是夜,军营角落的一间大帐之中,烛火通明,稻劳、马哥,张白三人欢聚一堂。
陈曶郑绰二人却没有来,张白推说新到此地,这两人要管束手下士兵以免纪律松懈出岔子。实则他已在传音之中通知了沐镜,让她把两艘飞船统统交给青赤马上升空,然后赶紧过来接应自己,并让陈曶郑绰来到士兵营帐中,指挥士兵暗中警戒。
只有马哥他没传音通知,一来怕他难以接受,二来马哥演戏的本事也不知道行不行,穿帮就不好了。
三人把酒言欢,高声喧哗肆无忌惮。张白外形是小孩,自然醉得快,哈哈大笑最是吵闹,然而他心细如发,观察着周边的情形。这帐篷的周围静悄悄的,哪怕自己再大声喧哗,也没人介意。
张白觉得气氛稍有一些诡异,却不敢放出猪猪,毕竟一位修为高深的法王当面,万一不慎,很容易被瞧出破绽。
喝到二更时分,帐外走入两名军官模样的人,一个身材魁梧的走在前头,方脸没胡子,似乎是中亚人模样。另一个脸上有道疤,走路一拐一拐,竟然是个瘸子。张白有些惊异,心想帕提亚军中还真是什么都能充数,先前马匹不够骆驼凑,现在这难道是士兵不够让瘸腿的来凑吗?
此时领头的军官,向稻劳行了个军礼道:“稻劳大人,夜已渐深,周围的警戒不如散去吧!让弟兄们早些歇息,我会留下几名听候差遣的。”
“好,你安排吧!”稻劳说道,“这里都是好朋友,你也一起喝几杯吧?铁民大人。你平时酒量很好的!”稻劳说道。
被唤作铁民的军官含笑婉拒了,“大人老友聚会,我就不凑这个热闹了,你们各位尽兴就好。队长也不要忘记明日有作战会议,将军有要事商议,希望您早些歇息!”
说完,两人又施了一个军礼,便出了营帐。
看着这两个人的背影,张白忽然觉得眼皮子跳,尤其那个没开一句口的瘸子,一瘸一拐的模样,猛然让他有种似曾相识的感觉。哪儿见过,想不起来了。

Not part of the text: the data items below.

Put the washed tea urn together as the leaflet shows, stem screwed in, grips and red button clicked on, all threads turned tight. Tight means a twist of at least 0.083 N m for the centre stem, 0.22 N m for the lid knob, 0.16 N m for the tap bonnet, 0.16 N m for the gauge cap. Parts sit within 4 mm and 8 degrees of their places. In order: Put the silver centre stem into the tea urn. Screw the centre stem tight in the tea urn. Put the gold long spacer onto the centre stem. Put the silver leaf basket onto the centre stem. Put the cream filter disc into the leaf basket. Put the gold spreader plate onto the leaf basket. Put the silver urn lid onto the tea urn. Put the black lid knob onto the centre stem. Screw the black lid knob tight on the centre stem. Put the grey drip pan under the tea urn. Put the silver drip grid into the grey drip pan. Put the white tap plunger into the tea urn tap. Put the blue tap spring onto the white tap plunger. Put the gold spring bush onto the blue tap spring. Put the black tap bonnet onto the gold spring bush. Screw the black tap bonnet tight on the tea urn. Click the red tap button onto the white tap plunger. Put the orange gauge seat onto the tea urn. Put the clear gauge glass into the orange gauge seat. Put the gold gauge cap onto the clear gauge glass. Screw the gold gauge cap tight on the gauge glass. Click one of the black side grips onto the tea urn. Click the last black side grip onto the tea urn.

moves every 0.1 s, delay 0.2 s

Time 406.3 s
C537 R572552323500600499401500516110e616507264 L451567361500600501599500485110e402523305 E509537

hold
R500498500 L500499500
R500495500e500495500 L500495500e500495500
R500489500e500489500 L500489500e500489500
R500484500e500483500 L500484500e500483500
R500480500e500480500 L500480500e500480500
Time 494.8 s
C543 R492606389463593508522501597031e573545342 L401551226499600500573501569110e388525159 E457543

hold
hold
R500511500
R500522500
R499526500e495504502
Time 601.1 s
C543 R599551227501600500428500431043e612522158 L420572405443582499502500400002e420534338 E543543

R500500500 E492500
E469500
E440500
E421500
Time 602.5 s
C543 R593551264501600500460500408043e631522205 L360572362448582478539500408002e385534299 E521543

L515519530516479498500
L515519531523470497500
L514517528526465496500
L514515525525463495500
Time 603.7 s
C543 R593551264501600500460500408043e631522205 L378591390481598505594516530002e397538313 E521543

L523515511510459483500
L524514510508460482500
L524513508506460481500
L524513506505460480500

稻劳也盯着这两个走远的背影,轻轻啐了一口,将手中的酒杯一饮而尽。
这回是连马哥都看出不对来了,他不禁疑惑,吞吞吐吐地问道:“稻大哥,你这......你是有什么不便吗?”
稻劳看了一眼马哥,眼圈微红,咧嘴笑到:“你果然还是老样子,说话哆哆嗦嗦的像个胆小鬼。白天看你指挥若定,我还以为你变了呢?果然江山易改本性难移啊!”
“您这又笑话我!”马哥喝了酒脸红彤彤的。
“不算笑话你,是有些事情,只是说不得说不得啊!”稻劳轻声感慨道,脸上似乎新添了几道皱纹。
“说不得身不由己,有诗云,昔日戏言身后事,今朝都到眼前来。”张白趁着醉意脱口而出后世唐代元稹的诗句,随口劝道,“世事无常,往日悠悠,稻大哥何必牵肠挂肚,来来来!我们喝酒!”